中国と世界の友好関係構築に貢献した何香凝女史
何香凝女史(1878-1972)は中国香港に生まれ、本籍は広東省南海県棉村。自ら「棉村居士」、また「双清楼主」と雅号をつけていた。中国近現代において、政治活動家及び芸術家としての賞賛を一身に集めた女性だった。
同氏は、1903年に夫の廖仲愷氏とともに学問探求のため日本に渡り、1905年に中国同盟会に加入し、中国の民主革命に尽力した。1949年以後、華僑事務委員会主任、中国人民政治協商会議全国委員会副主席、全国人民代表大会常務委員会副委員長などを歴任している。
新中国の建設事業、社会主義建設と民族統一事業、並びに中国人民と世界各国人民との友好事業に捧げるなど、その多大な貢献により国内外での威信を高めた。
松や梅を素材とした雄大な絵画の構想が特徴
何香凝女史は、かつて中国美術家協会主席を務めており、同氏の作品は常に松や梅、獅子、虎、山河を素材としていた。その絵画の構想は非常に雄大で、70年に亙る革命の生涯と高尚な人格とを如実に反映している。
また、多くの作品に中国の芸術家と国の指導者の補筆、題詞が見られ、作品がより厳かで重厚な印象に。まさに中華民族の至宝と言えるだろう。
1909年に何香凝女史は、現在の女子美術大学である日本の私立女子美術学校に入学し、絵画を学んだ。端館紫川氏に師事し、山水花卉を学ぶとともに、皇室の画家である田中頼璋氏の下で獅子、虎などの動物画を描くために研鑽を重ねた。

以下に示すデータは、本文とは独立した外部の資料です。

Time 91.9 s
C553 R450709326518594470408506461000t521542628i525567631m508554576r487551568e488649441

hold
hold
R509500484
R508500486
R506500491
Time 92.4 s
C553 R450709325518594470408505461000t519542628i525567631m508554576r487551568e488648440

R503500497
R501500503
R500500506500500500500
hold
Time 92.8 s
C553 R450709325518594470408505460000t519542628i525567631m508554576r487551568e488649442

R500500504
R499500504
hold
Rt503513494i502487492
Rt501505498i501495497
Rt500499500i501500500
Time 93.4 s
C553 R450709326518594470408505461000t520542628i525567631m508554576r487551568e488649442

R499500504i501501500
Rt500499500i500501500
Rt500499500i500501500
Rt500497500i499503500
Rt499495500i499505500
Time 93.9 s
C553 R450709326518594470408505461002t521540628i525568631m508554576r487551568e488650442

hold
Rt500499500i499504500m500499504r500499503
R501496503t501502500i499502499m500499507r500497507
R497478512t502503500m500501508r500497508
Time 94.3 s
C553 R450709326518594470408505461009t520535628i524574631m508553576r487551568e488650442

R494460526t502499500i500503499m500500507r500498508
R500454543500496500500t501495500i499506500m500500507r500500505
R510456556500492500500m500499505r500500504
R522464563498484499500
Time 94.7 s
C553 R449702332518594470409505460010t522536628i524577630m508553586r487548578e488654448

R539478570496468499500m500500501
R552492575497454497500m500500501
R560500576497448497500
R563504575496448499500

日本滞在中に宮崎寅蔵氏など日本の友人と親交を深め、1913年に宮崎夫人に贈った作品「菊」は、その親交の深さを歴史的に証明している。
また、d同氏の息子の廖承志氏は東京で生まれ、中日友好協会会長、全国人民代表大会常務委員会副委員長などを歴任し、中日両国人民の友好往来の促進、国交正常化の実現に歴史的な貢献を果たした。

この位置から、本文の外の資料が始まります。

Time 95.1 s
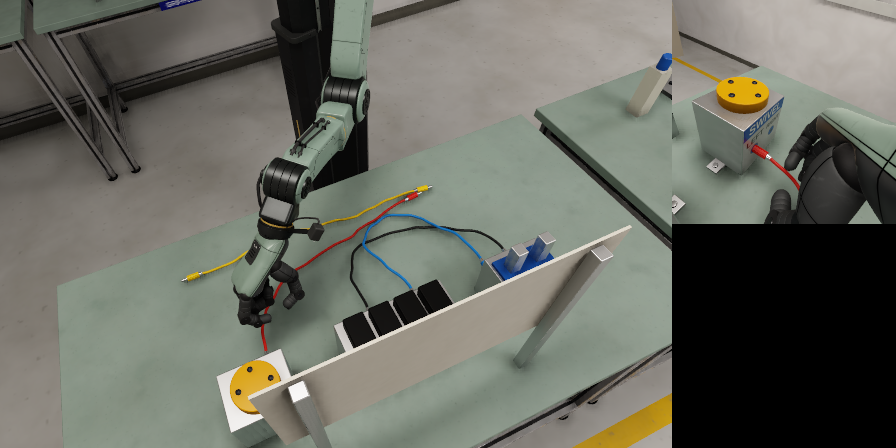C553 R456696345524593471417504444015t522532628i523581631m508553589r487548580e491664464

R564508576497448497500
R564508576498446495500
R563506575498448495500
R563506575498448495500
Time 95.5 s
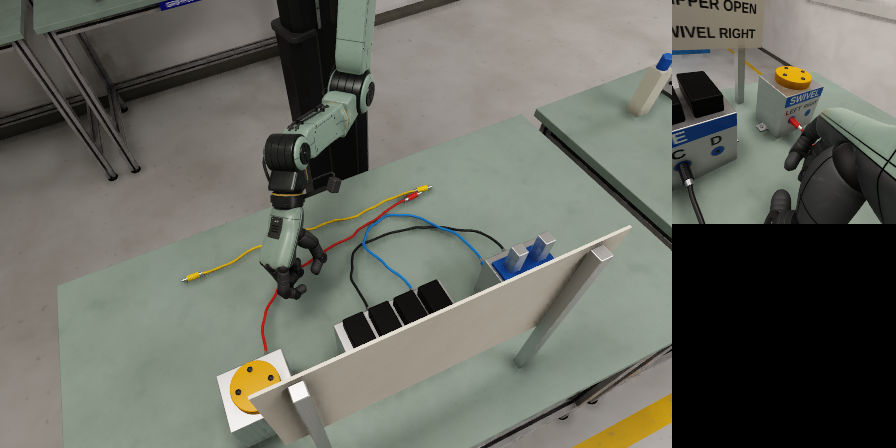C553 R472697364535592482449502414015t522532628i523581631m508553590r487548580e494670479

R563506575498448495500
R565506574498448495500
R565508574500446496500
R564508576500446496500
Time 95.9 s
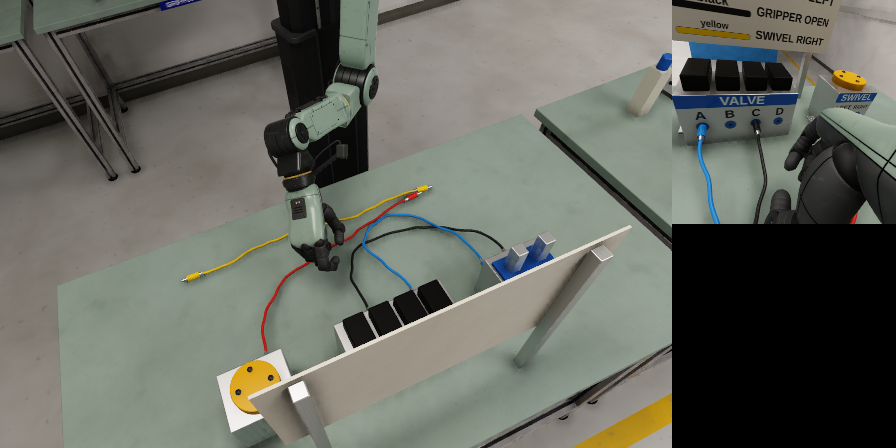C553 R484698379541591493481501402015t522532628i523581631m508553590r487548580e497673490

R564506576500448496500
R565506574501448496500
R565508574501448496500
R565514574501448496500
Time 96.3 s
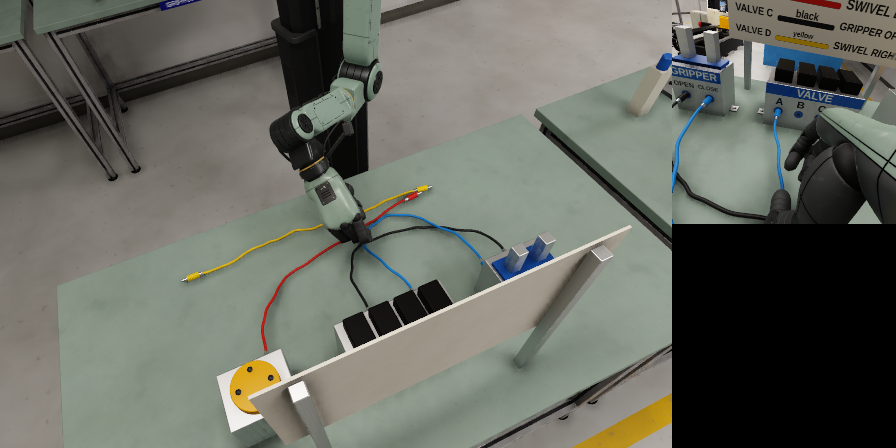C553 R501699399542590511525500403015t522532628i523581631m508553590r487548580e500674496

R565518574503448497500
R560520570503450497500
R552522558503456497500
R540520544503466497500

親子の協力による絵画作品は情趣に満ち溢れ、中国画壇の美談として今に語り継がれている。
展示会を通して中日友好関係を芸術の観点から知れる
展覧会が開催される大阪・多元文化センターは、日本や中国に関連する多くの文化を発信する目的で、2023年にJRなんば駅直結のOCAT内に開設した複合型文化施設だ。
会場内では不定期に展覧会やプロモーションイベントが開催され、LEDパネルが常設されており、様々な用途で会場を使用できる。
同展では、何香凝女史の作品を通じて、香港から世界へと進出した彼女の芸術生涯を感じ取れる。
絵画は松、梅、獅子、虎、山川などをテーマに、独自の画技と高い芸術修養を展示。何香凝女史と日本との深い友情、および中日友好関係における同氏の顕著な貢献も感じ取ることができる。
芸術や中日関係に興味がある人は、『何香凝芸術文献展』に参加してみては。
■何香凝芸術文献展概要
会期:9月7日(土)〜22日(日)10時〜18時
会場:大阪多元文化センター
住所:大阪府大阪市浪速区湊町1-4−1 OCATビル 3階
入場料:無料
アジア太平洋観光社公式サイト:https://visitasia.co.jp/
(佐藤 ひより)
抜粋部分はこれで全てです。